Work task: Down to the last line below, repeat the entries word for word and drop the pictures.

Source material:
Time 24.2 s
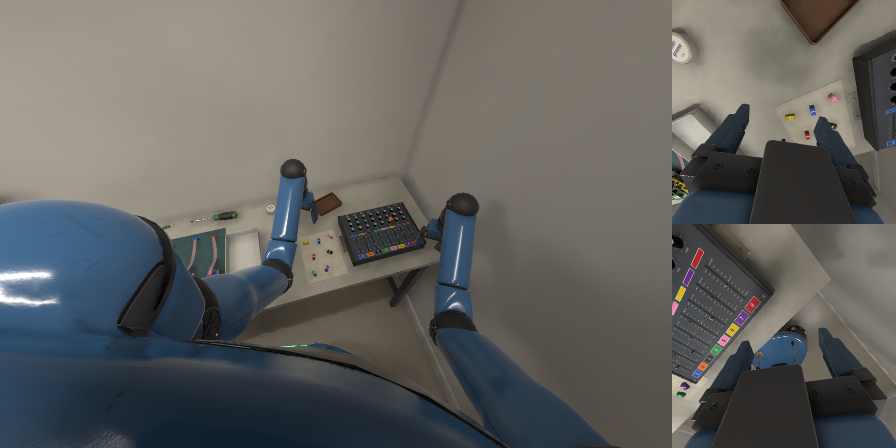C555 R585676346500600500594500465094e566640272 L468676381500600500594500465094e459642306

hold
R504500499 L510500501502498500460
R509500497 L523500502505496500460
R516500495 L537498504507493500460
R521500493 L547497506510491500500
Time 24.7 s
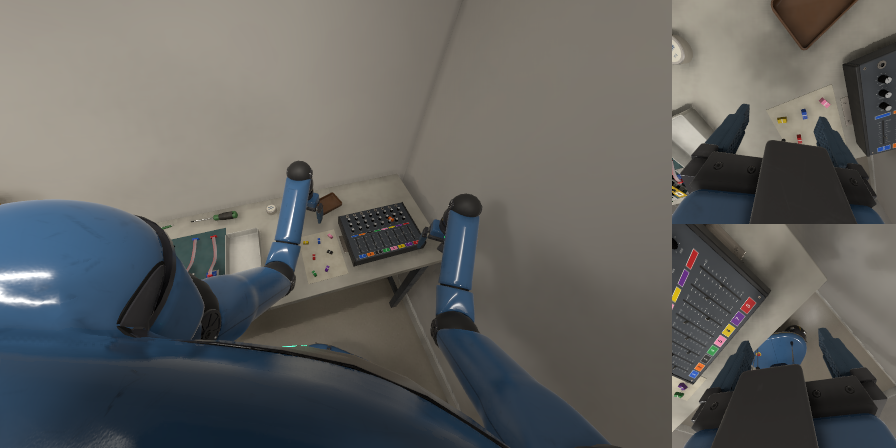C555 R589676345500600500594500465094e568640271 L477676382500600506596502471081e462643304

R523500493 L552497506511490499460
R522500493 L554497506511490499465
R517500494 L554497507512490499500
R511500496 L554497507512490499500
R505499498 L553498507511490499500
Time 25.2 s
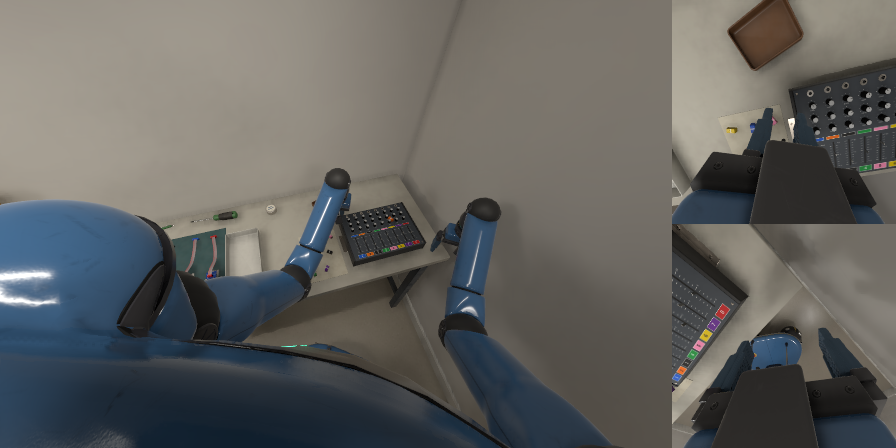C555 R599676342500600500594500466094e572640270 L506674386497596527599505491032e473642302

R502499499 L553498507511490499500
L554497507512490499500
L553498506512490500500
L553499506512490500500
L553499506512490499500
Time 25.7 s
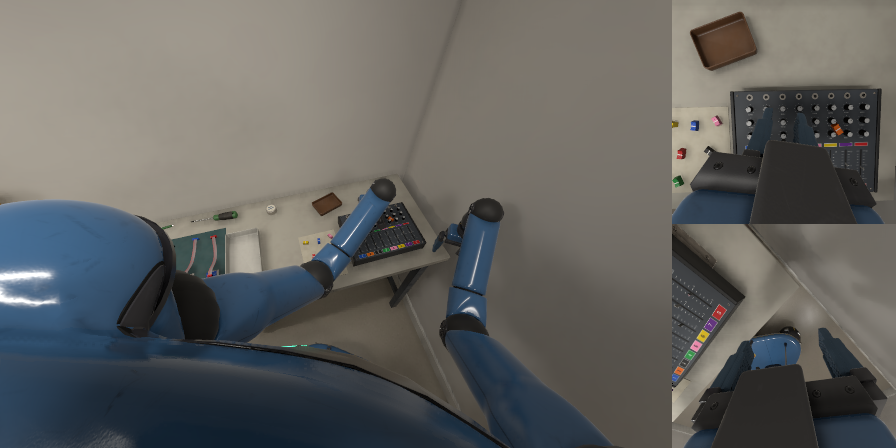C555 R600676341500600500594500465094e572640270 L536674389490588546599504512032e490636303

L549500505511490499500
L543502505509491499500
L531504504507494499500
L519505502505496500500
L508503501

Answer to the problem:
Time 24.2 s
C555 R585676346500600500594500465094e566640272 L468676381500600500594500465094e459642306

hold
R504500499 L510500501502498500460
R509500497 L523500502505496500460
R516500495 L537498504507493500460
R521500493 L547497506510491500500
Time 24.7 s
C555 R589676345500600500594500465094e568640271 L477676382500600506596502471081e462643304

R523500493 L552497506511490499460
R522500493 L554497506511490499465
R517500494 L554497507512490499500
R511500496 L554497507512490499500
R505499498 L553498507511490499500
Time 25.2 s
C555 R599676342500600500594500466094e572640270 L506674386497596527599505491032e473642302

R502499499 L553498507511490499500
L554497507512490499500
L553498506512490500500
L553499506512490500500
L553499506512490499500
Time 25.7 s
C555 R600676341500600500594500465094e572640270 L536674389490588546599504512032e490636303

L549500505511490499500
L543502505509491499500
L531504504507494499500
L519505502505496500500
L508503501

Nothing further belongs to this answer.